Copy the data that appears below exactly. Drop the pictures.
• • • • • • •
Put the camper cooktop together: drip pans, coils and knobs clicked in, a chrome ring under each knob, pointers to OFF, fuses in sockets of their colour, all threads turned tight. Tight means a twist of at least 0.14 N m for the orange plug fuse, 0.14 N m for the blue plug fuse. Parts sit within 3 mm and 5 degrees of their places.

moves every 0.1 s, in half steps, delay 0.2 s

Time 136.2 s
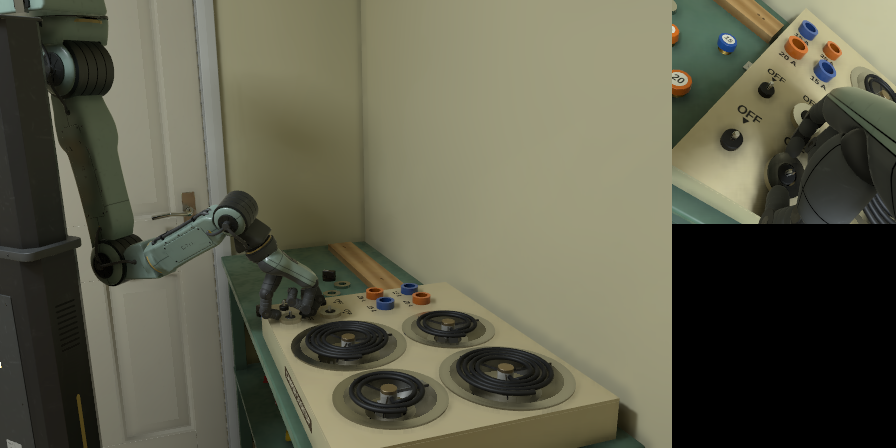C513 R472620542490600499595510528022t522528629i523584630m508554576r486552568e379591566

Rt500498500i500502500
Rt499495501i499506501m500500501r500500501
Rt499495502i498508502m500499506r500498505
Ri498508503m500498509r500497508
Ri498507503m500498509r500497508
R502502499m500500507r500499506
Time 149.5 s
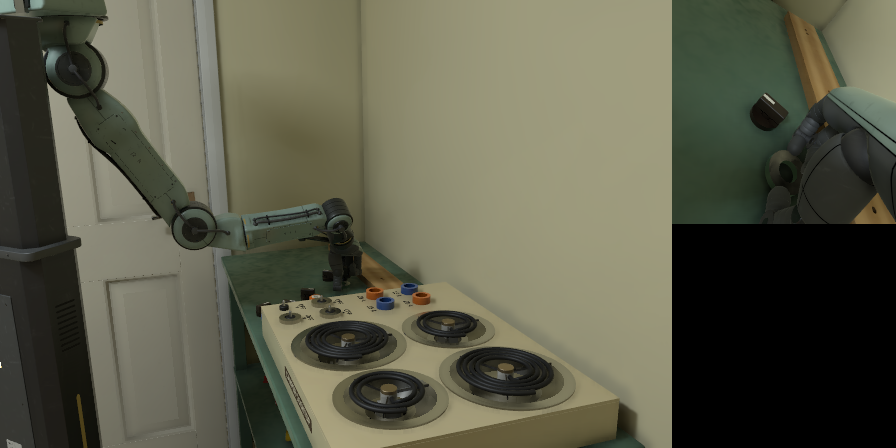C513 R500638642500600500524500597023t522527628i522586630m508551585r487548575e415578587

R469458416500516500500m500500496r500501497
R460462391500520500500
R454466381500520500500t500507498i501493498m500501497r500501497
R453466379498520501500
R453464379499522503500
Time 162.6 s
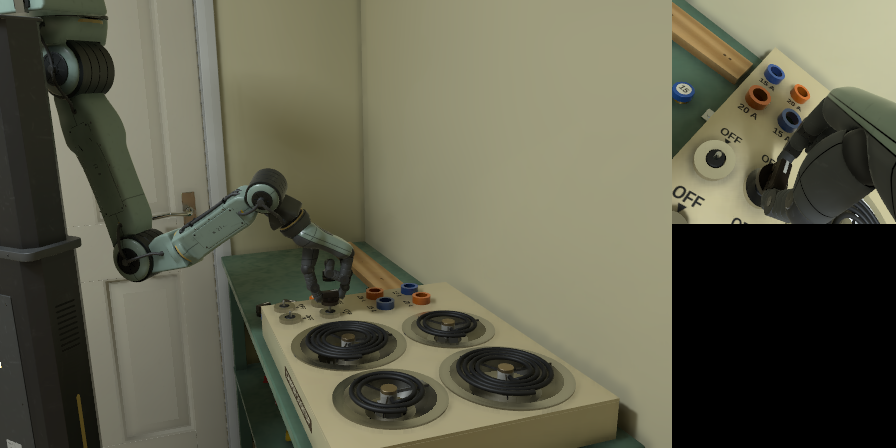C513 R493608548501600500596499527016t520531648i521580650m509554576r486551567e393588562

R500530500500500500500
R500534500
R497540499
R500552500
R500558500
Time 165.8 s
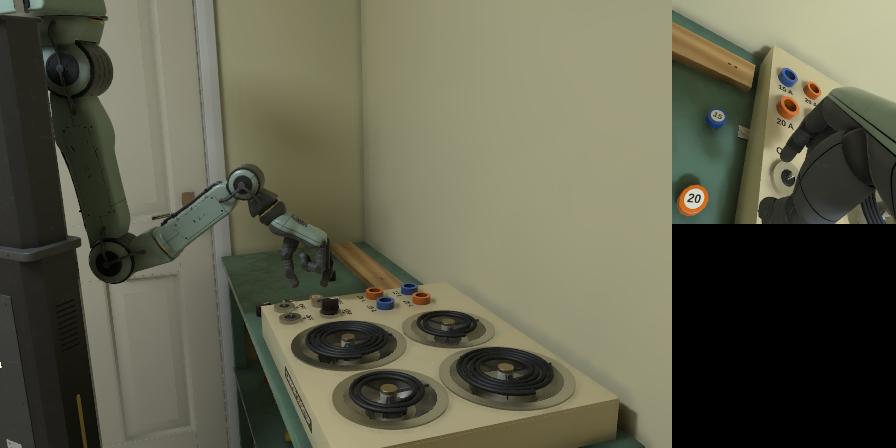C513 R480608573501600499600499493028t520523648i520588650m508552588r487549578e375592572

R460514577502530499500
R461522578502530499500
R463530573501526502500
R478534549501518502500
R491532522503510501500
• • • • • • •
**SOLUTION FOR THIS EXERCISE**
Put the camper cooktop together: drip pans, coils and knobs clicked in, a chrome ring under each knob, pointers to OFF, fuses in sockets of their colour, all threads turned tight. Tight means a twist of at least 0.14 N m for the orange plug fuse, 0.14 N m for the blue plug fuse. Parts sit within 3 mm and 5 degrees of their places.

moves every 0.1 s, in half steps, delay 0.2 s

Time 136.2 s
C513 R472620542490600499595510528022t522528629i523584630m508554576r486552568e379591566

Rt500498500i500502500
Rt499495501i499506501m500500501r500500501
Rt499495502i498508502m500499506r500498505
Ri498508503m500498509r500497508
Ri498507503m500498509r500497508
R502502499m500500507r500499506
Time 149.5 s
C513 R500638642500600500524500597023t522527628i522586630m508551585r487548575e415578587

R469458416500516500500m500500496r500501497
R460462391500520500500
R454466381500520500500t500507498i501493498m500501497r500501497
R453466379498520501500
R453464379499522503500
Time 162.6 s
C513 R493608548501600500596499527016t520531648i521580650m509554576r486551567e393588562

R500530500500500500500
R500534500
R497540499
R500552500
R500558500
Time 165.8 s
C513 R480608573501600499600499493028t520523648i520588650m508552588r487549578e375592572

R460514577502530499500
R461522578502530499500
R463530573501526502500
R478534549501518502500
R491532522503510501500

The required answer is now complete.